I am new to chef and am currently getting my head around it. We are currently using chef solo in a windows environment. We have product releases every 3 months. Chef is used in our organisation to setup production build environments, developer machines etc. The setup of these environments involves installing a bunch of developer tools such as Visual Studio, 3rd party software etc. This list of tools/software required to setup the environment can keep on changing across releases. For example: If product release 1.0 requires Visual Studio 2015 to be setup, product release 2.0 might require Visual Studio 2015 Update 1 and so on.
The way we make use of chef is as follows:
-End user logs on to the server and launches a Powershell console with admin privileges.
-A Powershell script is executed. This script first installs chef solo on the client machine and copies all the chef scripts locally.
-The chef scripts are then executed to setup the developer build environment.
Here is my requirement: I did like to make use of chef to recreate the production build environment/developer build environment for a particular release.
A developer would like to create the build environment for Product release 1.0. The chef scripts should handle this requirement. If the developer should like to create the developer environment for product release 2.0, the chef scripts should handle this as well.
Is this possible using Chef? I assume this is possible since Chef scripts can be versioned. If so, what is the way to achieve this using Chef? Any help would be very much appreciated. Please guide me towards a best practice.
One way i was thinking is that, we could label the chef scripts for every product version in our source control(Perforce). This way, whenever we want to set up the developer environment for a particular product version, we pull the associated scripts for that product version by making use of the label and setup the environment.
However, this doesn’t seem like a good enough approach.
So, i am looking for help here.
I’m sure there are several practices that would work here but here is how I have done this in the past and would likely repeat again. I would create a single wrapper cookbook that leverages all of the cookbooks you use to configure your environments. I would version this cookbook in lock step to your application versions. Both production and developer environments could converge the correct version of this cookbook to produce the desired environment.
For the development environment cases I would take this a step further and create a vagrantfile that provisions a VM from the cookbook.This way developers simply need to
vagrant up from the correct Vagrantfile and the environment will be provisioned for them. Here is an example vagrantfile that I used to use to provision boxes from a chef recipie: https://github.com/mwrock/chef_workstation/blob/master/Vagrantfile
@Matt_Wrock: Thanks for responding back.
I have a couple of more questions:
-We use Perforce as our source control systems.
-We are using Chef Solo.
I understand your idea of making use of a wrapper cookbook and versioning it in sync with my application versions.

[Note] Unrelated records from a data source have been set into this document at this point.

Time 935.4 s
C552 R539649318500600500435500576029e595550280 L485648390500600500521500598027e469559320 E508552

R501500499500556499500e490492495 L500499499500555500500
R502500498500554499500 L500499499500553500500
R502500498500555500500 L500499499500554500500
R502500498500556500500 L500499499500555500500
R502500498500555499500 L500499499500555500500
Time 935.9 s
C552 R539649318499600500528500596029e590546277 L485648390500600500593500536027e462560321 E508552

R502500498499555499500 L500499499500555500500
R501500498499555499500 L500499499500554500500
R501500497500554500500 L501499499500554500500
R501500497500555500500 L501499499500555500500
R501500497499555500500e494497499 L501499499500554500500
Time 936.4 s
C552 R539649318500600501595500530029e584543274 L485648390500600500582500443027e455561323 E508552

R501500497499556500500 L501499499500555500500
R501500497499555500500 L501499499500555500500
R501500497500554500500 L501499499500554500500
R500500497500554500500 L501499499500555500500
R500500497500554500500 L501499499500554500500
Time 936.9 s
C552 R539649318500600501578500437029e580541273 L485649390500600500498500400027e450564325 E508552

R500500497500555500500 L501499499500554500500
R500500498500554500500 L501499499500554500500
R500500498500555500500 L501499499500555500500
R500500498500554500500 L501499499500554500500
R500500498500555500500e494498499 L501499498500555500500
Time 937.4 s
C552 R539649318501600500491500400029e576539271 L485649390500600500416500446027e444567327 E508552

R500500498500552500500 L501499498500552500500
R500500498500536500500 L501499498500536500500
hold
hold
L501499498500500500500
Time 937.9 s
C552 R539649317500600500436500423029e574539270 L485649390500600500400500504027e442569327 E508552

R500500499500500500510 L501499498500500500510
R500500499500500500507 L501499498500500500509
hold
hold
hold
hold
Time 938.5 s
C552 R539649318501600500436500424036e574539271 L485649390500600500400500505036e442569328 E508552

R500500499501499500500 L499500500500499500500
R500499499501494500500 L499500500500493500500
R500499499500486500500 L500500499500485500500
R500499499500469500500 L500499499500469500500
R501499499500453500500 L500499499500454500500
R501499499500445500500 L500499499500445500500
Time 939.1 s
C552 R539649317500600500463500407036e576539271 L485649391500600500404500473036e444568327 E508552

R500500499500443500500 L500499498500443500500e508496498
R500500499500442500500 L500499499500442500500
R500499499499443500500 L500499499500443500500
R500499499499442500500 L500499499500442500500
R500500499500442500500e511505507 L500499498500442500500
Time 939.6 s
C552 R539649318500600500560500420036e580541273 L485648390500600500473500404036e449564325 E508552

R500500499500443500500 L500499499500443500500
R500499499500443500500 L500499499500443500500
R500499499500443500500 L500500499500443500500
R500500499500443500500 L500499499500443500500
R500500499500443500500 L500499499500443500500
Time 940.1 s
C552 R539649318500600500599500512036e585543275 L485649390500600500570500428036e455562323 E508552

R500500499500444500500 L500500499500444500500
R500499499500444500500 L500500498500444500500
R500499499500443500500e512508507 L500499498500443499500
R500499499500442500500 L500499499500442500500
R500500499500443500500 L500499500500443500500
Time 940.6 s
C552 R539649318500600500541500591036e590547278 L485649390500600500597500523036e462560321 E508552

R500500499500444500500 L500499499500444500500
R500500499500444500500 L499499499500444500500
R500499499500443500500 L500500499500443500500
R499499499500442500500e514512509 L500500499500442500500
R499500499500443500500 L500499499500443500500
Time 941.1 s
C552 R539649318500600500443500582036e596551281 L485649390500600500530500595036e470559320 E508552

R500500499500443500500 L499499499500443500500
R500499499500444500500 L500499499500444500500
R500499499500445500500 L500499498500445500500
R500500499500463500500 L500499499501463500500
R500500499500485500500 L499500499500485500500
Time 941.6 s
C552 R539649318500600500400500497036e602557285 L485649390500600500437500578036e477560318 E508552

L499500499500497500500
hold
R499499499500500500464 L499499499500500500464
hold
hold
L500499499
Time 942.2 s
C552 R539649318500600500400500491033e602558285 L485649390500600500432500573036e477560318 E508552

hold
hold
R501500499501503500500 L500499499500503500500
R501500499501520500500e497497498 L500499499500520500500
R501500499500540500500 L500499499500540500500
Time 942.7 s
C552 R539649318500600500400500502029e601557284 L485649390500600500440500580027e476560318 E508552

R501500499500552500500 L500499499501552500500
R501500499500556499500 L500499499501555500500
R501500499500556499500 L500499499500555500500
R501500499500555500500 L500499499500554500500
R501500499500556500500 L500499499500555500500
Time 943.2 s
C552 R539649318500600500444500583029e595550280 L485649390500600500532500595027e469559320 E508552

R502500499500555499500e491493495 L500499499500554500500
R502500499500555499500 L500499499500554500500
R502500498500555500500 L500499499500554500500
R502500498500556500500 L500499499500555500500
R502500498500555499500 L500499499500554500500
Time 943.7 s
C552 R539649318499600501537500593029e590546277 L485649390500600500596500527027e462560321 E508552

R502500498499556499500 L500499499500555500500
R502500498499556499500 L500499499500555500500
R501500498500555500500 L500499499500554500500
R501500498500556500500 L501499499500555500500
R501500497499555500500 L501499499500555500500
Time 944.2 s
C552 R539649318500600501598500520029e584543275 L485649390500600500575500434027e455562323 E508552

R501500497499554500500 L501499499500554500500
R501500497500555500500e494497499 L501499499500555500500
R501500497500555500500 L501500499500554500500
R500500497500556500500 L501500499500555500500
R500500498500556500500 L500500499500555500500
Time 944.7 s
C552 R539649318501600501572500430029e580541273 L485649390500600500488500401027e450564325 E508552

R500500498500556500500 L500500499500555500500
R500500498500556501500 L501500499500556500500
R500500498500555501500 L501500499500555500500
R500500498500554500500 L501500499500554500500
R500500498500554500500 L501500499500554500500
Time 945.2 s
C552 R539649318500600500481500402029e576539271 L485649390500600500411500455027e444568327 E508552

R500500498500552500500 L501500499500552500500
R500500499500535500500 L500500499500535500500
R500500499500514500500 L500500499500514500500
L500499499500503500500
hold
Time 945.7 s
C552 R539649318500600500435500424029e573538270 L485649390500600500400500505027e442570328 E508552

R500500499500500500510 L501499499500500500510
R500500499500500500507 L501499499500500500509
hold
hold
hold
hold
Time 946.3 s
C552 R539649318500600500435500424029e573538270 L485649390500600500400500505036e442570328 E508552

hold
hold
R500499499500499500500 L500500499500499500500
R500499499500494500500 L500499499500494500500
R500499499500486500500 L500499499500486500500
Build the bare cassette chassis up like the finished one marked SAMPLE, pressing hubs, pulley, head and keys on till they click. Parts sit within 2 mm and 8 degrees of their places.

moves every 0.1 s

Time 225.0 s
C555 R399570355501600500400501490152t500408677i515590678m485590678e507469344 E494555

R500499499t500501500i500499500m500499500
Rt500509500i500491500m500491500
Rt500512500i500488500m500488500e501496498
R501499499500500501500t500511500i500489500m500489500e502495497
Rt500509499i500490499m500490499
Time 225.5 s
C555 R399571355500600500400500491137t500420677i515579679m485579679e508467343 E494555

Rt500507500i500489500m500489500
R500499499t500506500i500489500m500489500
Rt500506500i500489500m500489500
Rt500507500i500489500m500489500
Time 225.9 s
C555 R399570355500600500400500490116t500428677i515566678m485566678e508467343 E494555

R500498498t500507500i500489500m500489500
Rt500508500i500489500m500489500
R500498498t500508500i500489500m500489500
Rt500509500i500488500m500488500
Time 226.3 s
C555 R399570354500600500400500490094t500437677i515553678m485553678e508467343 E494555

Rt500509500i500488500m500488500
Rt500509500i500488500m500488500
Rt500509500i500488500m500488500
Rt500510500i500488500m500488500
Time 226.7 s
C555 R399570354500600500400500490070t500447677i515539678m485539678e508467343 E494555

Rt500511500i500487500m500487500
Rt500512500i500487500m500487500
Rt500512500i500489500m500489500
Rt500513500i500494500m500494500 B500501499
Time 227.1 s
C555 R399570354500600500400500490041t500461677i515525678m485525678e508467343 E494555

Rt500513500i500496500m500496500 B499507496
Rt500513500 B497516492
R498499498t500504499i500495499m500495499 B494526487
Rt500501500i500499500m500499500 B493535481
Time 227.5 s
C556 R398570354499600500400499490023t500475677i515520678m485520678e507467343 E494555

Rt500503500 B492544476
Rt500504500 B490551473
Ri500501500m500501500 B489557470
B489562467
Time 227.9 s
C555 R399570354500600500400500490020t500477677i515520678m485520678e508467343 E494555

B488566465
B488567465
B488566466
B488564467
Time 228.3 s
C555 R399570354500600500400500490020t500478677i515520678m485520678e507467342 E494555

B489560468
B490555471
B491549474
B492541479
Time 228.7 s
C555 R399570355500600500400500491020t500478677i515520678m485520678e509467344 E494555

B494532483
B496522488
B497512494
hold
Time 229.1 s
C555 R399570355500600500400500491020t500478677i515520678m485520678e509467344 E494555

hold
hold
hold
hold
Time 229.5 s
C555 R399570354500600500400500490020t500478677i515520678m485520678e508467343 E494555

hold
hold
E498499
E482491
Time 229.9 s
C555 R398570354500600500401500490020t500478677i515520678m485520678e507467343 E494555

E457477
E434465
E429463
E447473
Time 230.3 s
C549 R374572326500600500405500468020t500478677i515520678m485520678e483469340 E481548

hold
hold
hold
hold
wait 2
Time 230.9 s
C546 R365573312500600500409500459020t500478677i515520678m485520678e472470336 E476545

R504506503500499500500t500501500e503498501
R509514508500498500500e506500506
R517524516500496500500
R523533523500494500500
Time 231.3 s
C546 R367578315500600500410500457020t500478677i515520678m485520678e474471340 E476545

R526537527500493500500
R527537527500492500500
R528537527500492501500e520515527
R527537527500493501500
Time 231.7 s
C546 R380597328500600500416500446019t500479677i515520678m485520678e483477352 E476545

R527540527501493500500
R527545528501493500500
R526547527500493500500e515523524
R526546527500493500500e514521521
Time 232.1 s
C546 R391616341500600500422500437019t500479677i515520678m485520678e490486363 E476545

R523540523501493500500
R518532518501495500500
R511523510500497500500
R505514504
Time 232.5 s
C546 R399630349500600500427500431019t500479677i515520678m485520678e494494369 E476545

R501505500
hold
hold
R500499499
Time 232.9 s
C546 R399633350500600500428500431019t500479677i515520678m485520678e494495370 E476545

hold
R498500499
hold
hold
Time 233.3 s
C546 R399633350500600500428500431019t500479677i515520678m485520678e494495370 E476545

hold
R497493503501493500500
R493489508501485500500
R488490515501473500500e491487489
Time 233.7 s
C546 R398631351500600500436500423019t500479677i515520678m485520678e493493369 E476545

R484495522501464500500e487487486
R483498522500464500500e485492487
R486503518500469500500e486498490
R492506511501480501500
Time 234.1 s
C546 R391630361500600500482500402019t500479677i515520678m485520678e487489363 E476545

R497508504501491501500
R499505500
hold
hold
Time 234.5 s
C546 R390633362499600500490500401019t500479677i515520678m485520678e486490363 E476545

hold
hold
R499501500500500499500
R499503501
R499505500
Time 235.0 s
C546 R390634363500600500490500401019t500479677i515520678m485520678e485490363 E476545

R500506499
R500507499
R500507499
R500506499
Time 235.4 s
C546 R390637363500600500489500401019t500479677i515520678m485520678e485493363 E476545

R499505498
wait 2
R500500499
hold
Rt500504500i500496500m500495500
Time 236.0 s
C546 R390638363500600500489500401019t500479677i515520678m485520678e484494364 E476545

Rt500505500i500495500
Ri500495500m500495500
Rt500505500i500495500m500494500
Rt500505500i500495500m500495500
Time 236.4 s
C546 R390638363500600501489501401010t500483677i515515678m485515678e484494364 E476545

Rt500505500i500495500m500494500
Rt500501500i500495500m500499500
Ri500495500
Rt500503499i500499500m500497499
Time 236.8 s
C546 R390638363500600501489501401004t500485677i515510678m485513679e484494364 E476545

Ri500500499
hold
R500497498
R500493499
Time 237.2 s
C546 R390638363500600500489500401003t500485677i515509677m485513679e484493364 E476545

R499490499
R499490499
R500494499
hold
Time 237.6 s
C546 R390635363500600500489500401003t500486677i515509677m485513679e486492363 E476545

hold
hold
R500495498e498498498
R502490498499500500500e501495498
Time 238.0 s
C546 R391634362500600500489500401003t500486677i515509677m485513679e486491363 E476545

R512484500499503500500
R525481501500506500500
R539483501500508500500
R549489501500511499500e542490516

However what i don’t understand is that, how do i get the correct version of the cookbook from the source control system(Perforce), when the user wants to create a development environment for a particular product version?
I expect the user to just execute a Powershell script with a parameter. This parameter would very likely be the product version for which he wants the development environment to be created. This powershell script can be executed just about anywhere: on a VM or a workstation etc. Also, the assumption here is that a VM or a workstation already exists where this powershell script would be executed to create the development environment by installing the necessary tools.
Also, since we use Chef Solo, how do i go about enforcing such cookbook version constraints? I believe with Chef Solo we don’t have the luxury of a database server where the cookbook version meta data is saved.
I have been suggested a wide variety of choices such as environments, Policy files etc. However, i am not sure if these approaches are feasible given that i use chef solo.
I have not used perforce, but I imagine you can check out a tag or branch representing a version of your cookbook. As for dependent cookbooks and their versoins, you can lock down your dependencies with policy files of berkshelf using chef solo and pull down those dependent cookbooks locally using those mechanisms.
I personally like using vagrant if I want to guarantee the state of a dev environment. Converging over an existing environment leaves alot of room for failure. However, you know your environment best. Any way you do it, you can wrap up everything inside of powershell.